New Camera Sensor Filter Allows Twice As Much Light
bugnuts writes "Nearly all modern DSLRs use a Bayer filter to determine colors, which filters red, two greens, and a blue for each block of 4 pixels. As a result of the filtering, the pixels don't receive all the light and the pixel values must be multiplied by predetermined values (which also multiplies the noise) to normalize the differences. Panasonic developed a novel method of 'filtering' which splits the light so the photons are not absorbed, but redirected to the appropriate pixel. As a result, about twice the light reaches the sensor and almost no light is lost. Instead of RGGB, each block of 4 pixels receives Cyan, White + Red, White + Blue, and Yellow, and the RGB values can be interpolated."
"We've developed a completely new analysis method, called Babinet-BPM. Compared with the usual FDTD method, the computation speed is 325 times higher, but it only consumes 1/16 of the memory. This is the result of a three-hour calculation by the FDTD method. We achieved the same result in just 36.9 seconds."
What I don't get is calling the FDTD (finite difference time domain) analysis as the "usual" method. It is the usual method in fluid mechanics. But in computational electromagnetics finite element methods have been in use for a long time, and they beat FDTD methods hollow. The basic problem in FDTD method is that, to get more accurate results you need a finer grids. But finer grids also force you to use finer time steps. Thus if you halve the grid spacing, the computational load goes up by a factor of 16. It is known as the tyranny of the CFL condition. The finite element method in frequency domain does not have this limitation and it scales as O(N^1.5) or so. (FDTD scales by O(N^4)). It is still a beast to solve, rank deficient matrix, low condition numbers, needs a full L-U decomposition, but still, FEM wins over FDTD because of the better scaling.
The technique mentioned here seems to be a variant of boundary integral method, usually used in open domains, and multiwavelength long solution domains. I wonder if FEM can crack this problem.
sed -e 's/Chuck Norris/Rajnikant/g' joke > fact
"You ALWAYS need antialiasing when you discretize."
That's my motto!
This space available.
Interesting comments from both, but I believe you both missed the point. The real question is, which one of these methods, FDTD or FEM-FD, will allow optimal reprocessing in the frequency domain that makes my dinner look prettier with an Instagram vintage filter?

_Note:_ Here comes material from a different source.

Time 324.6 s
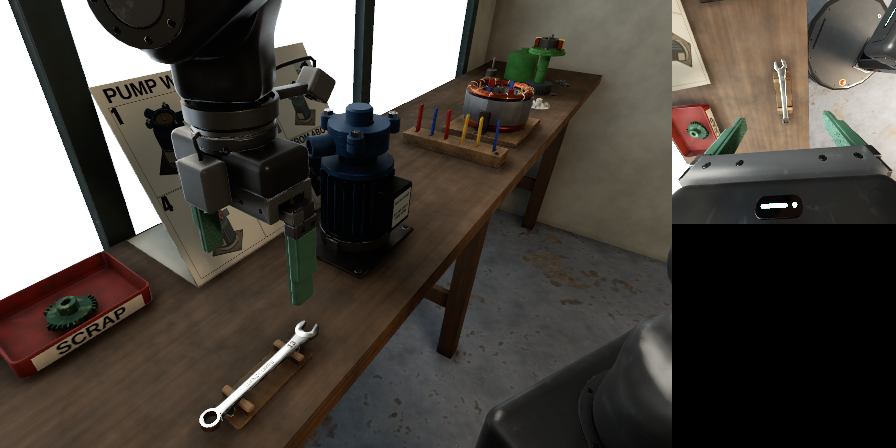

Your eyes actually aren't sensitive to red, green, and blue. Here are the spectral sensitivities of the red, green, and blue cones in your eye. The red cones are actually most sensitive to orange, green most sensitive to yellow-green, and blue most sensitive to green-blue. There's also a wide range of colors that each type of cone is sensitive to, not a single frequency. When your brain decodes this into color, it uses the combined signal it's getting from all three types of cones to figure out which color you're seeing. e.g. Green isn't just the stimulation of your green-yellow cones. It's that plus the low stimulation of your orange cones and blue-green cones in the correct ratio.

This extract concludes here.